Posted on Feb 8, 2007

Union President Stephen C. Ainlay addresses the crowd at the Schenectady Chamber Business @ Breakfast event Feb. 7, 2007 at College Park Hall.


— President Stephen C. Ainlay addressed nearly 100 business and local leaders at the Business @ Breakfast meeting held on campus this week by the Chamber of Schenectady County. Among the topics he discussed were alliances with local buisinesses, the College-city partnership and Union's commitment to helping the region.
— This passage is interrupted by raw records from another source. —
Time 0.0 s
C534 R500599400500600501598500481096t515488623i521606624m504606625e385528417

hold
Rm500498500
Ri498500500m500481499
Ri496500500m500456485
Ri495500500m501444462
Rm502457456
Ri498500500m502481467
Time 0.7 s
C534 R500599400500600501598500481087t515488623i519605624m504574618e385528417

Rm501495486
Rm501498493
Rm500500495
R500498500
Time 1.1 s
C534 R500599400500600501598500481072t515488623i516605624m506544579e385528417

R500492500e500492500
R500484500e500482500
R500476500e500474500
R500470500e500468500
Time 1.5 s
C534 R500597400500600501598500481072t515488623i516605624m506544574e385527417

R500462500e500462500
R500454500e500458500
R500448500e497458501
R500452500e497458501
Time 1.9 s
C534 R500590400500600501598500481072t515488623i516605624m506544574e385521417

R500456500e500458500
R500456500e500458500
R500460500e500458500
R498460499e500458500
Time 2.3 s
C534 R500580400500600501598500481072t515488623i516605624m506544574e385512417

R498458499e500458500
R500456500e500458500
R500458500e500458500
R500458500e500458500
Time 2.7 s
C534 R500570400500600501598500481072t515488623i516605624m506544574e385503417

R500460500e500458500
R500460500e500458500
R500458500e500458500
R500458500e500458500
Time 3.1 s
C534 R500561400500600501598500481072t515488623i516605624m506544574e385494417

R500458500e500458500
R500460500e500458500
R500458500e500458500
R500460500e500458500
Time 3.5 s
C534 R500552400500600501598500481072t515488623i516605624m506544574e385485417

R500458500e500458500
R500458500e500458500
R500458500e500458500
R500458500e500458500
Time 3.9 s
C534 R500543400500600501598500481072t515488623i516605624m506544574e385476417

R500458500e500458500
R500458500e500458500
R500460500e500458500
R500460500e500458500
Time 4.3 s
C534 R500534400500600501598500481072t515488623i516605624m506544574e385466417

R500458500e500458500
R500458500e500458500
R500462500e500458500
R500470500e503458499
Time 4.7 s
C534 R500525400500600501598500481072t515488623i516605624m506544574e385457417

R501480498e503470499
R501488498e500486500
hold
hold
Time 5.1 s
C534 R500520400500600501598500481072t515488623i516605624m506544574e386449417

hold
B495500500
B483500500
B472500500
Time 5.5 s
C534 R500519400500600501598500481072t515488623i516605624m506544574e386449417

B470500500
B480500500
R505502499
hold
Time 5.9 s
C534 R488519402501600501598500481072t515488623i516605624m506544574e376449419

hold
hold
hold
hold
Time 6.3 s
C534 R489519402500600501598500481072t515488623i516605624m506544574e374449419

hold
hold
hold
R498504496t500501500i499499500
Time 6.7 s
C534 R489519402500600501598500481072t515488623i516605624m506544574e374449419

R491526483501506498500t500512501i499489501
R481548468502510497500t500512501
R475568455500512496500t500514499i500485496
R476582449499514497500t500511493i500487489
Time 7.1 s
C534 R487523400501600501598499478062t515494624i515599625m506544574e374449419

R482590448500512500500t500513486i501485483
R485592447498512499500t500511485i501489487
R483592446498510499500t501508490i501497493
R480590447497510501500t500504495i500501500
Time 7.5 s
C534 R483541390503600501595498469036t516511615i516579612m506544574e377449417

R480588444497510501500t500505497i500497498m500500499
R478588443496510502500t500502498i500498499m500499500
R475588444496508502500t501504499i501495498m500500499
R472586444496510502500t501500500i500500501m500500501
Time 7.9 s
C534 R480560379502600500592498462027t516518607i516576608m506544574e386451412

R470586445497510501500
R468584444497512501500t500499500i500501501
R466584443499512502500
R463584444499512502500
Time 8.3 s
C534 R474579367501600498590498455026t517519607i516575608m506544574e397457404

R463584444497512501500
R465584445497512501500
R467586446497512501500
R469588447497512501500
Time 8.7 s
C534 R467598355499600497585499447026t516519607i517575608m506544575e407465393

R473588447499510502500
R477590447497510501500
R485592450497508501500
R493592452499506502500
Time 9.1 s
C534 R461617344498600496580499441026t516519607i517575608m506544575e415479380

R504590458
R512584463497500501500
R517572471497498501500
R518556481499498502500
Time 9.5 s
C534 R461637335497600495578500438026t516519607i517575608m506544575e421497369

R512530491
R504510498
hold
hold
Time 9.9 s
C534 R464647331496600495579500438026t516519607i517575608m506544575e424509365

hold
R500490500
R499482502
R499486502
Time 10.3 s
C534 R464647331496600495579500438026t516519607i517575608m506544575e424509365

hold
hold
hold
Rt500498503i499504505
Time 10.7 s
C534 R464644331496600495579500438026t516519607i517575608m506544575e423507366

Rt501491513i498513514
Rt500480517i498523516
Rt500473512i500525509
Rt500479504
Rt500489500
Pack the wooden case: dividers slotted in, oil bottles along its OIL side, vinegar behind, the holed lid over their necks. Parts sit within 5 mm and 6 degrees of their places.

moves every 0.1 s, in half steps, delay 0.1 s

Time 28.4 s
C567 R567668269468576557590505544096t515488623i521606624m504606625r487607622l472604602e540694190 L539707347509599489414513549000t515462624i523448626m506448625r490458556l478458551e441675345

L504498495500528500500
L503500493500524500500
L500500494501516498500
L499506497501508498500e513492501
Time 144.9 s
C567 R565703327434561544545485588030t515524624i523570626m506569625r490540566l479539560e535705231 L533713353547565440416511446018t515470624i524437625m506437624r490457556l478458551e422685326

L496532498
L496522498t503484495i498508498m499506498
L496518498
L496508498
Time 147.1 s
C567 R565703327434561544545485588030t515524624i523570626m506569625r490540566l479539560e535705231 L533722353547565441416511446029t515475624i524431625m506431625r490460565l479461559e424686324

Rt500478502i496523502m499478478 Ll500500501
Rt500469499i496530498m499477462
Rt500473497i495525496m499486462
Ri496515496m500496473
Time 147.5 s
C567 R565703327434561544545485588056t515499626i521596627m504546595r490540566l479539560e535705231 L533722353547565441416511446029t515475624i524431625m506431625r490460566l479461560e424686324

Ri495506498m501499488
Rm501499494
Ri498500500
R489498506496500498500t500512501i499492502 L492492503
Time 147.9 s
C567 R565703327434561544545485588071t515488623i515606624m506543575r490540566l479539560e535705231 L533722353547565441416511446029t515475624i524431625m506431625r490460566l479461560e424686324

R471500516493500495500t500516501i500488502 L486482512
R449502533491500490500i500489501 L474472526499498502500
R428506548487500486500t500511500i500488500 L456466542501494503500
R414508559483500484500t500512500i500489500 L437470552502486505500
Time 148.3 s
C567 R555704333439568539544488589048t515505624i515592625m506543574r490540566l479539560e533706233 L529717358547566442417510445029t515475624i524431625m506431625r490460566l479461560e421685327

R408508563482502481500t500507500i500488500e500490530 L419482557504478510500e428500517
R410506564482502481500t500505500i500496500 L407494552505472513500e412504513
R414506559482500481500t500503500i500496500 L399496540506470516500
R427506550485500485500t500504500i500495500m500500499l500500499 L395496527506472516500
— As North American Section Head of the International Plutarch Society, Hans-Friedrich Mueller, professor and chair of Classics and interim chair of Modern Languages and Literatures, organized a panel at the annual meeting of the American Philological Association in San Diego on the theme of reading Roman history through the lens of Greek history (Plutarch's usual method). The panel, “Roma Chaeroneana: Plutarch's Reception of Rome,” included David Baum, senior lecturer in the Department of History, who read a paper titled, “Plutarch's Caesar in Fifteenth-Century Italy: Poggio and Guarino's Readings of the Vita Caesaris.” Also participating were scholars from the University of Oxford, England, the University of St. Andrews, Scotland, and the University of Perugia, Italy.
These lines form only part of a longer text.